While I understand your cost analysis of the Mac vs iOS devices SoCs, I think Apple probably do not much care about the cost of each die. It would have been factored into the final sale price of their respective products anyway. Besides for higher end Macs that comes with more expensive Intel CPUs and AMD GPUs, Apple may still come out ahead in terms of BOM costs for the higher end Macs.If they were planning ahead why didn't plan ahead to do a larger M1 die. Years ago also? If Apple chose to not allocation resources to do the work then it wouldn't be done. However, that non allocation would have been a planned choice. The issue if there was an early window for the M2 then there was an early window for M1 also. 00
The bigger issues that has problems is why M2-big would come before regular M2. If Apple needs a "bigger than A15" die to do 'pipe cleaning' of the new fab then the M2 is bigger. ( 120-130mm2 versus 80-90mm2 ). If they want can collect some M2's as -1 GPU and/or -1 P core to sell. And the M2 has a higher average selling price.
The other major problem with this "grand plan" is that the next generation A-series has to start high volume production every year in June so have them in relatively very large volume in late September. If the iPhone wasn't on a relatively rigid timeline then would be flex time to tweak the process with a pipecleaner. Other problem is that Apple needs hundreds if not thousands of A-series early for field validation testing around the world and validation testing. Cranking out numerous "risk production" A-series wafers anyway.

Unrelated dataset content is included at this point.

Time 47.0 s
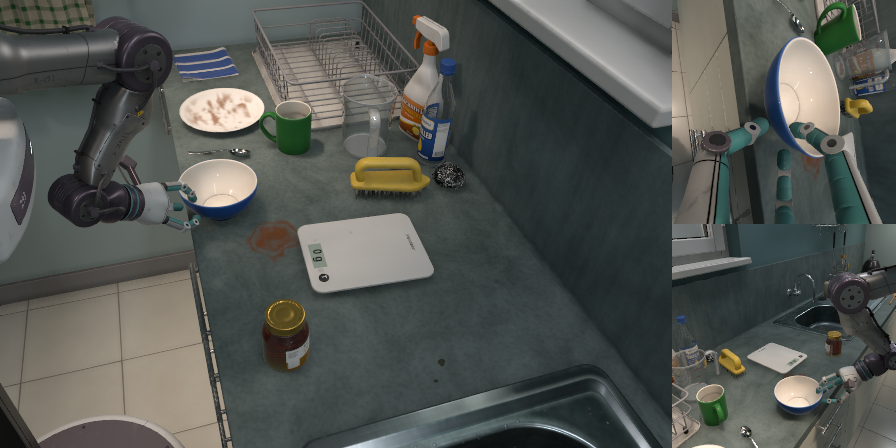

There is narrow window in the first couple of months of TSMC "at risk" production where there is probably a bigger impact of running through a 250-500mm2 dies though might help
To have had time to learn and adjust from the pipe cleaning exercise the bigger die production would have had to start back Jan-March time frame. There isn't much to validate that happened.
The A-series sells in at least one, if not two or more, orders of magnitude higher volume than the bigger M-series die will. The bigger the M-series die the quite likely the bigger of order of magnitude difference. The A-series product line isn't some poor, impoverished product line. For example, $50 A-series processor sells 100M units then a 15% cut of that is $750M . A $350 M-series processor sells 10M units , then a 15% cut of that is $525M. There is actually more money in the A-series pot than that particular M unit.
The order of magnitude gap in units sold is that would need a processor up in the $1,000 range to make a difference. The vast majority of the Mac line up doesn't support that kind of price just for the main SoC die.
for a company like AMD that doesn't have a "mega scale" volume product to lean on would shifting costs onto a relativey very low run , very high mark up product make sense. Sure. For Apple... not really. Apple has die volume that the AMD of 10 years ago had wet dreams about.
As to the planning of the SoC design vs product placements, only Apple really knows. We’re just having fun here speculating ?.
At the moment, we’re probably conditioned by past releases and revenue share and assume iPhones will have priority over Macs. Well, Apple is rather well known to not follow traditional playbook.
Anyway, kind of disappointed tho. that no Apple Silicon Macs were announced today. Oh well.